White Christian Nationalism’s katechontic character can be described in term’s of Eric Voegelin’s critique of the gnostic immanent eschatology, that is to say, the effort to turn the soteriological event into a worldly epic. While for Christianity salvation is clearly unattainable here and now, and, more importantly, it is a product of grace rather than the outcome of human achievement, WChN is a political project aiming to gain enough power so as to become an irresistible force the interests of which are to dominate the political life of the American society at large. The movement, moreover, displays an antagonistic logic that can be traced—as it is described, for instance, in Nancy MacLean’s book, Democracy in Chains—as early as Brown v. Board of Education (1952-1954), being framed as the racial battle that has dominated American politics since its inception. Closely related to this reaction, WChN shares bed today with the most radicalized, anti-democratic, version of capitalism, namely, neoliberalism, understood not as an economic theory but, as Adam Kotsko suggests in Neoliberalism’s Demons, as “a complete way of life and a holistic worldview, in a way that previous models of capitalism did not.” With these elements put together, WChN emerges as a messianic attempt to build an everlasting empire here and now, immanentizing salvation, bringing it down to earth as a political, economic, and social project understood as the cosmic battle between good and evil.

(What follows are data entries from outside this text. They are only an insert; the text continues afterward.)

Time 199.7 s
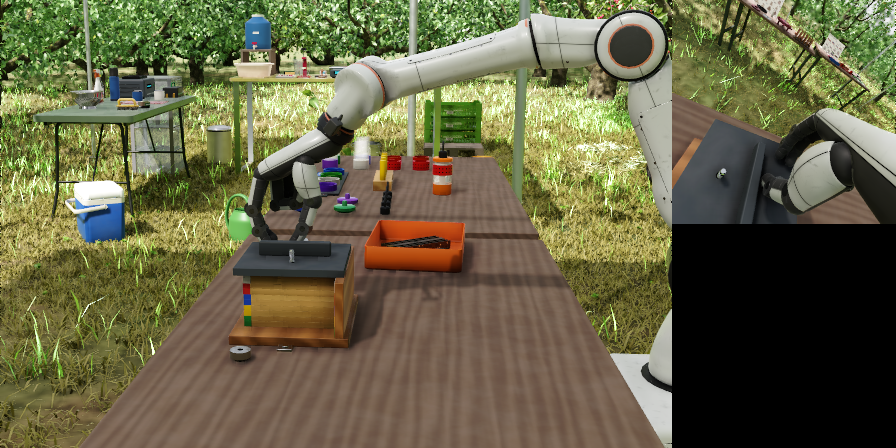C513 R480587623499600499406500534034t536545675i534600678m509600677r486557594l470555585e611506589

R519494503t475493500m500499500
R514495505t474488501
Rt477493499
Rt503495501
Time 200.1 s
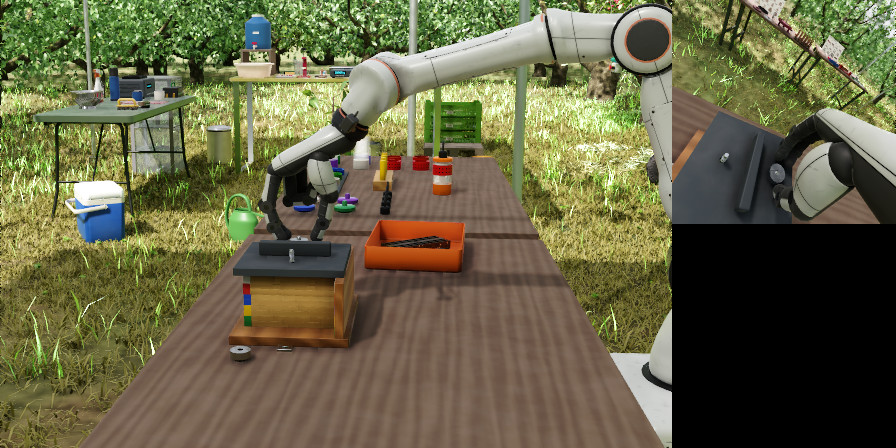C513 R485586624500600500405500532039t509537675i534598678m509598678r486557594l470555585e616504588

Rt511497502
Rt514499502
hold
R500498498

In order to illustrate this idea, I turn to two descriptions of theopolitical empires: Isaac Bashevis Singer’s Satan in Goray, which beautifully paints the destruction that self-appointed messiah, Sabbatai Zevi, caused in a once peaceful and harmonic Polish community; and the monumental critique that Fyodor Dostoevsky makes to Christendom in Ivan Karamazov’s story of the Great Inquisitor. This final section uses literature as a mirror in order to fully uncover WChN’s imperial impetus, as well as the many perils that its victory would suppose to America and, consequently, to the world.